We can only imagine the emotions that were on display during this reunion. A father and son, separated for years through an act of cruelty, were suddenly reunited. Jacob’s comment, “Let me die since I have seen your face” suggests that being joined to his long lost son made his life whole again — he could die in peace. It also reminds us of the joy that filled Simeon, the righteous man who was “waiting for the consolation of Israel” when he saw the infant Messiah (Luke 2:25-32). He too determined that he could leave this world in peace, knowing that God had kept His promise to His people Israel.

But back to Jacob: one has to wonder whether or not he learned of what really happened between Joseph and his brothers? There are things he said from time to time that suggests he was suspicious but nothing indicates that he was certain of it. Rabbinical commentary says emphatically, “No.”  If that is so then another of Joseph’s virtues is amplified —  he did not reveal it to his father. The fact that he refused to “uncover their nakedness” before Jacob is evidence that he truly forgave them and that he understood his suffering was part of God’s plan. It is also proof that Joseph was truly a man filled with the Spirit of God.
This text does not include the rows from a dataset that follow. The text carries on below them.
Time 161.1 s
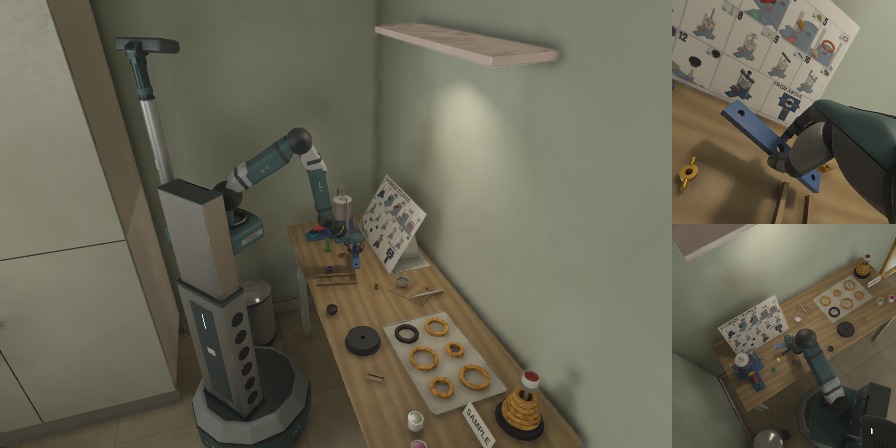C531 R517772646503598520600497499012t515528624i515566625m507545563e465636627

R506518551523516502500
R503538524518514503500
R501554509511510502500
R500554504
All of us need to embrace the virtue that is displayed here. It is one thing for us to forgive those who have hurt us; it is another to resist the temptation to expose their sin. I’m not saying that sins need to be swept under the rug and ignored but Scripture does suggest that we aren’t necessarily the ones who should be eager to expose the sin of others. To the contrary, we should be the ones who emulate the attributes of our Heavenly Father; be quick to forgive and to keep those forgiven sins in the sea of forgetfulness.